Быстро принимаю душ, заворачиваюсь в пушистый белый халат, сушу волосы и быстро наношу легкий макияж. Спускаюсь и застываю на последней ступеньке лестницы. Из кухни доносятся звуки песенок из детских мультиков.
Он привез Сашеньку. Несусь туда, забыв про боль в ноге, про все наши разногласия, вообще обо всем.
Влетаю на кухню, и моя надежда со звоном разбивается, столкнувшись с реальностью. Конечно! А на что я, дура, надеялась? Что стану кем-то, кроме интрижки? Он же сказал, что хочет закрыть гештальт: вернуть сына и показать мне, что у него все есть, и я ему не нужна, даже чтобы трахнуть.
За кухонным столом молодая темноволосая женщина пытается накормить кашей девочку лет двух с кукольными голубыми глазками и кудрявыми как у ангелочка светлыми волосами. У моего сына такие же глаза.

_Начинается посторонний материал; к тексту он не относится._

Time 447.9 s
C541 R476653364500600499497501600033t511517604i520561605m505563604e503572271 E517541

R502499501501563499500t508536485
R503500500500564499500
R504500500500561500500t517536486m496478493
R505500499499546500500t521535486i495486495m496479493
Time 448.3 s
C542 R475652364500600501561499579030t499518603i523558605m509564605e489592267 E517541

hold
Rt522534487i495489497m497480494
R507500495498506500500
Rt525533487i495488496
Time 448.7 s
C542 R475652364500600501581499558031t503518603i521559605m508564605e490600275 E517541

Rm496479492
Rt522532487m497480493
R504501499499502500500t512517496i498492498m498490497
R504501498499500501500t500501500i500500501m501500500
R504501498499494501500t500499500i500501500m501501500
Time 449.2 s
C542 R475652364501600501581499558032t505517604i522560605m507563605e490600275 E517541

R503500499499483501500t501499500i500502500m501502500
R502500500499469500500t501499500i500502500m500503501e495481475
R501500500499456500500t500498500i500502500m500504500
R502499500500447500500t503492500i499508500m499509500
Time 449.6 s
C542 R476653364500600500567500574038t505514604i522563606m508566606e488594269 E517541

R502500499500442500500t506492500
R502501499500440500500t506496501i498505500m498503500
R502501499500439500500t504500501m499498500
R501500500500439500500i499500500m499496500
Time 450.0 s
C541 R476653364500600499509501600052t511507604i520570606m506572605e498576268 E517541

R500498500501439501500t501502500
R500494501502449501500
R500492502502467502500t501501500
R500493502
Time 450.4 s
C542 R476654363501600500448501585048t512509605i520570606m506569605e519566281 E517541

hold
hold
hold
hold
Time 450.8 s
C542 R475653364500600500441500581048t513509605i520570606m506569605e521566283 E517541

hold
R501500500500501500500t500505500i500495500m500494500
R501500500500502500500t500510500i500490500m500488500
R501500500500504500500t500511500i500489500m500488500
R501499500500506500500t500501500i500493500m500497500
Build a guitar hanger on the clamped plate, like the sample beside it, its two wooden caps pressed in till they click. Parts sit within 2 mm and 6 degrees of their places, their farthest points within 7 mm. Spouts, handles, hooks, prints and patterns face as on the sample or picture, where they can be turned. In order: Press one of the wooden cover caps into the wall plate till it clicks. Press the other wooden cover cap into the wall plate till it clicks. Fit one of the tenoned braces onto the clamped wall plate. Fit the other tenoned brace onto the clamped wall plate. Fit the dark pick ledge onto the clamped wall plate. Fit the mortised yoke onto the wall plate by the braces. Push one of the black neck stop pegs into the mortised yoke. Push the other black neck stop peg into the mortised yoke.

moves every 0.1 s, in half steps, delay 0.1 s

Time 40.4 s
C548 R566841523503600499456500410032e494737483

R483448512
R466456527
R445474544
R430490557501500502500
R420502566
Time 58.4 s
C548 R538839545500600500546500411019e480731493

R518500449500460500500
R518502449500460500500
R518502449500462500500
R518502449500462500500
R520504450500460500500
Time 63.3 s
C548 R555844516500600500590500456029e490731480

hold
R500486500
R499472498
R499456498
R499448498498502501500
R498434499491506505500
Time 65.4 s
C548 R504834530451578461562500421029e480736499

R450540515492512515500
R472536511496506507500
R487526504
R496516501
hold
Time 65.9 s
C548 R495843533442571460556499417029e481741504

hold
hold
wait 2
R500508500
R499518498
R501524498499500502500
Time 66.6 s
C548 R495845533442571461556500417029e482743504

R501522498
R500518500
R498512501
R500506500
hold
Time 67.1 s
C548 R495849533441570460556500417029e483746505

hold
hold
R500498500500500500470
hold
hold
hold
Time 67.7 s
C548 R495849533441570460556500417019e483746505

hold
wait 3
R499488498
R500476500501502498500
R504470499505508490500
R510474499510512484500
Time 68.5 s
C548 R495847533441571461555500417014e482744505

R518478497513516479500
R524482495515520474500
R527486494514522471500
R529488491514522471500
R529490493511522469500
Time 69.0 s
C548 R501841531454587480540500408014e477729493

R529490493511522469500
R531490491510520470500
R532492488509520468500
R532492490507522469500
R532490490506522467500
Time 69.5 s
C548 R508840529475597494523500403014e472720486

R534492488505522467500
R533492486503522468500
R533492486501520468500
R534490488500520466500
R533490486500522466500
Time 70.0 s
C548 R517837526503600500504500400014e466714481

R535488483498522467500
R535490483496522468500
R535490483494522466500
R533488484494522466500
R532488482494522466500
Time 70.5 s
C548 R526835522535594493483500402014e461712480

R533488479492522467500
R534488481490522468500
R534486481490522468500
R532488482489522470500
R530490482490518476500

Я пошатываюсь, хватаюсь за стену, чтоб не упасть. Он привез меня в дом к своей семье.
– Давай еще ложечку за папу, Анюта, – воркует женщина, изображая из ложки самолетик, а потом замечает меня. – Здравствуйте! Вы, наверное, гостья Ивана Александровича. Садитесь с нами завтракать.
– Спасибо, не хочу, – бормочу я, не зная, что теперь делать.
– Па-па! – радостно выкрикивает девочка, когда на пороге кухни появляется вернувшийся откуда-то Ваня.
Женщина помогает ребенку слезть с высокого стульчика для кормления, и девочка бежит к моему бывшему. Тот с готовностью подхватывает ее на руки и улыбается.
– Привет, дочь, – здоровается он с девочкой и обращается к женщине: – Вы уже позавтракали?
– Да, уже думаю, все, Иван Александрович, – отзывается она. – Приготовить вам кофе?
– Не нужно, – качает головой он, скользнув по мне взглядом, и отдает ребенка женщине. – Сходите, погуляйте с Аней.
– Конечно, – тут же соглашается она и уносит девочку наверх.
– Я пойду, – мямлю я. – Не хочу мешать твоему счастью.
– Я другого и не ожидал, – усмехается почти издевательски. – Тебя оскорбило, что я не жил монахом после нашего развода? Хочешь опять убежать? Или поговорим уже, как взрослые люди?
Глава 6. Мирослава
Ваня повседневным, спокойным жестом включает кофемашину, убирает звук у телевизора и бросает на меня еще один взгляд, от которого я вся съеживаюсь.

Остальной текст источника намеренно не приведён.